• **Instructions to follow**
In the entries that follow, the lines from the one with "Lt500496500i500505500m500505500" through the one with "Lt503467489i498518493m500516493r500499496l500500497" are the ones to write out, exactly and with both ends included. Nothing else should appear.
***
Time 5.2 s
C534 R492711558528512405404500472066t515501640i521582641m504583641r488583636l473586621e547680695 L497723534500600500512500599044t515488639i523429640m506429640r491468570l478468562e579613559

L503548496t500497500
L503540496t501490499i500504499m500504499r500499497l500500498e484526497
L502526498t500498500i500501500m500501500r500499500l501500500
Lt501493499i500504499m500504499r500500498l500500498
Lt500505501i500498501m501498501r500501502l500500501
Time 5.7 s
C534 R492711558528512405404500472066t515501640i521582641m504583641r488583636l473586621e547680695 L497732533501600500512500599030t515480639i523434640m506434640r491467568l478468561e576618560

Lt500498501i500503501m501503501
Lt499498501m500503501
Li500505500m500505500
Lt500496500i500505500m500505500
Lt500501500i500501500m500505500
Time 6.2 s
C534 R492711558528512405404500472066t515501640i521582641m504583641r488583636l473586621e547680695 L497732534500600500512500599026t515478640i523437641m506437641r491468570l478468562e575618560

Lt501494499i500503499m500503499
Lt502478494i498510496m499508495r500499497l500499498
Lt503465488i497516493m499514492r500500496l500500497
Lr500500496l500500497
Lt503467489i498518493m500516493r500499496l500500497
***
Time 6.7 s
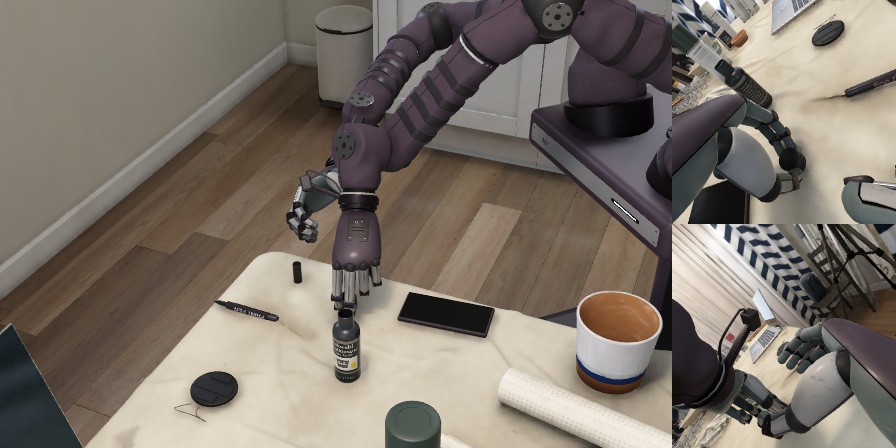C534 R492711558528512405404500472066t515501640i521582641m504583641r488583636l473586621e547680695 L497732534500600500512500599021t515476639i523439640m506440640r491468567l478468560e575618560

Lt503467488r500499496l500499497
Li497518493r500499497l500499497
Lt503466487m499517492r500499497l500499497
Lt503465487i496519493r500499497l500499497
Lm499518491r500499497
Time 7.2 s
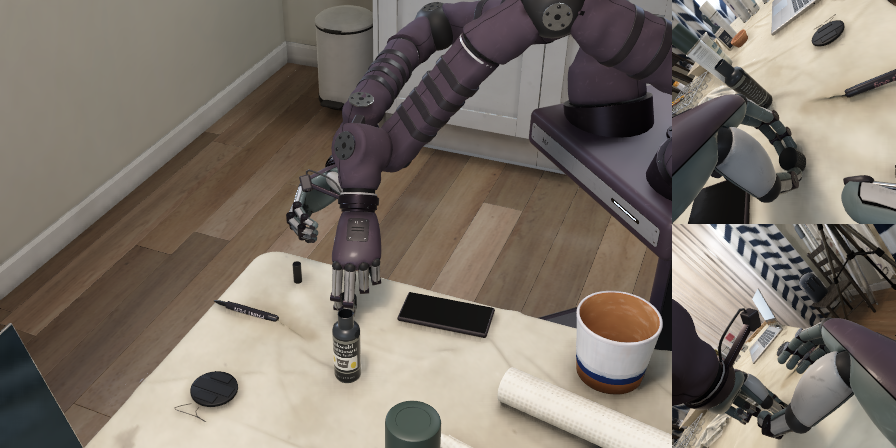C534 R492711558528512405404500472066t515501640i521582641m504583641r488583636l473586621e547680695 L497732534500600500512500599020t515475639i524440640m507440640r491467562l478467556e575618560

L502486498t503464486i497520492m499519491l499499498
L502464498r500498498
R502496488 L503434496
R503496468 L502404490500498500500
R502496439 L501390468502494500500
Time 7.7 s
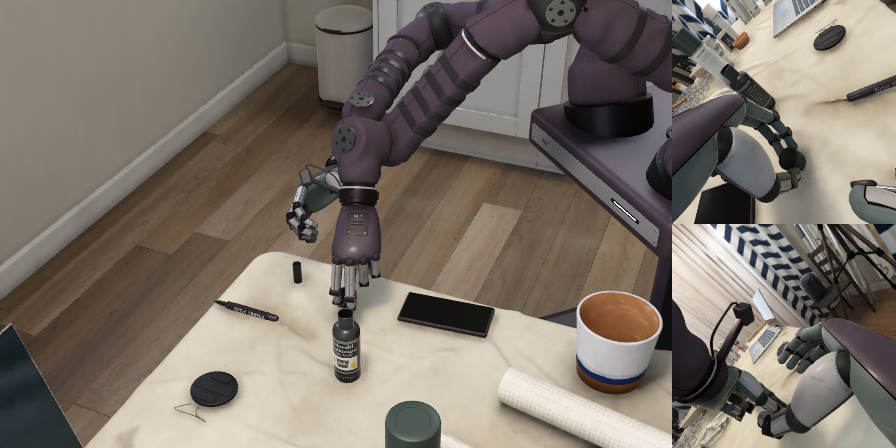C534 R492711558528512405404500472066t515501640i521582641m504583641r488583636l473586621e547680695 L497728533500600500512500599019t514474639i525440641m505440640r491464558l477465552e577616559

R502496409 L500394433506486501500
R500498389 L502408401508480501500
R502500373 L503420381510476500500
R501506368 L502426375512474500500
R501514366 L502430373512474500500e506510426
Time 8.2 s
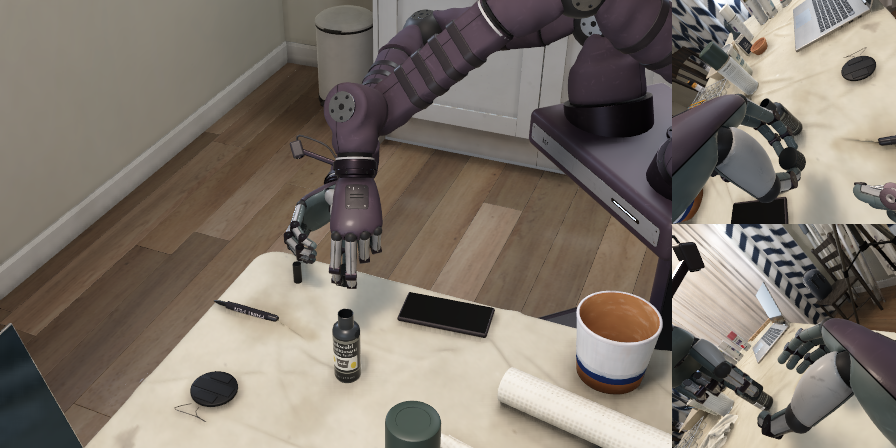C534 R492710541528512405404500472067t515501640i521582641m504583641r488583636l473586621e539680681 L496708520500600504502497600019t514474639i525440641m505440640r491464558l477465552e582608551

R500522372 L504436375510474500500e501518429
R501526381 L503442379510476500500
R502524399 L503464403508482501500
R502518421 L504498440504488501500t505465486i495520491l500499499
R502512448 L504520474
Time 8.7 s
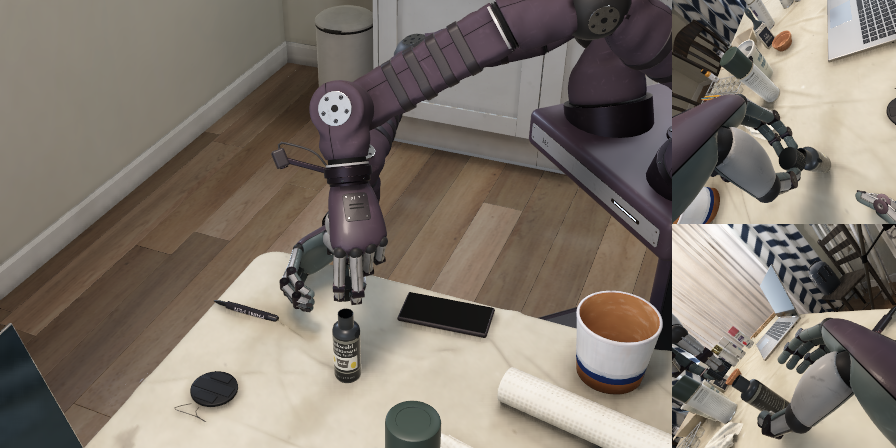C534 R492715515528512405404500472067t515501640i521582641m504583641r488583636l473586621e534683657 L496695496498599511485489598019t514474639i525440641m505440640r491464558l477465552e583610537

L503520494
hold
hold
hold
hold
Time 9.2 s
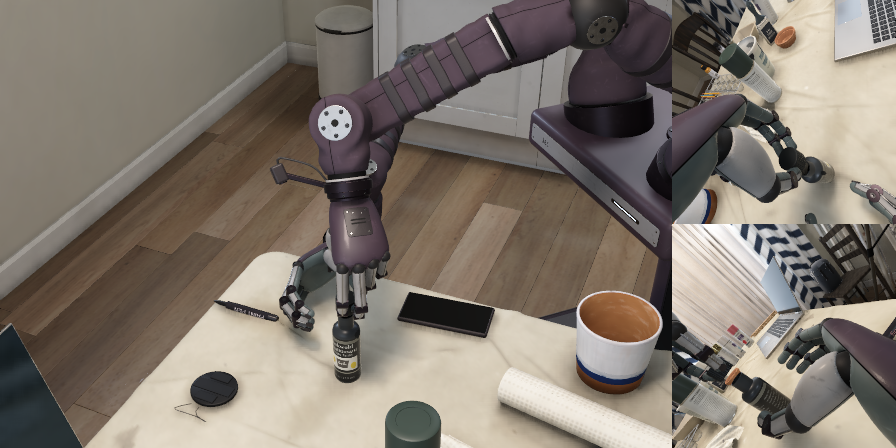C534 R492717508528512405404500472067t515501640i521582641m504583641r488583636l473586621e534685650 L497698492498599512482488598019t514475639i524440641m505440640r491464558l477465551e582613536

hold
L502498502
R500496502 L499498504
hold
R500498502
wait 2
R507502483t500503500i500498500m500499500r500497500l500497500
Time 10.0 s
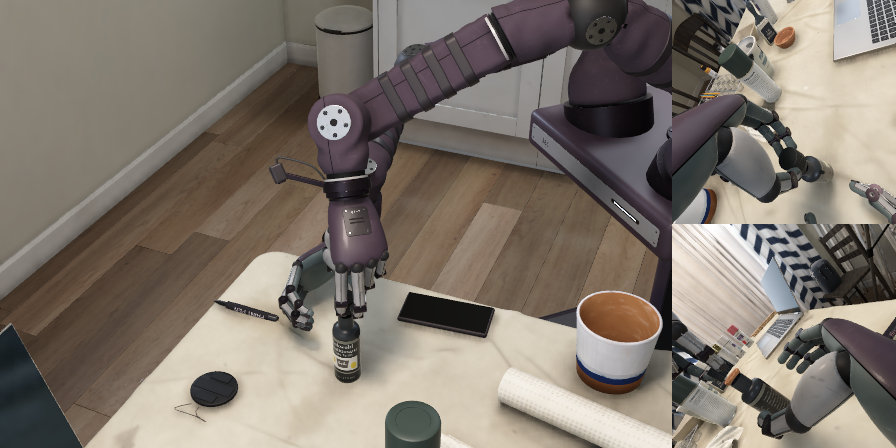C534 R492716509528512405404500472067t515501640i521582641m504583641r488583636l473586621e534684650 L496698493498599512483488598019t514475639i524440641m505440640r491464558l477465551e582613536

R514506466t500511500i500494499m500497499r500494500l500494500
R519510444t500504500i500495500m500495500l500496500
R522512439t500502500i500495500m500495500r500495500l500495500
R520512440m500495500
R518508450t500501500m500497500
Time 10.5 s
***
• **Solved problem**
Lt500496500i500505500m500505500
Lt500501500i500501500m500505500
Time 6.2 s
C534 R492711558528512405404500472066t515501640i521582641m504583641r488583636l473586621e547680695 L497732534500600500512500599026t515478640i523437641m506437641r491468570l478468562e575618560

Lt501494499i500503499m500503499
Lt502478494i498510496m499508495r500499497l500499498
Lt503465488i497516493m499514492r500500496l500500497
Lr500500496l500500497
Lt503467489i498518493m500516493r500499496l500500497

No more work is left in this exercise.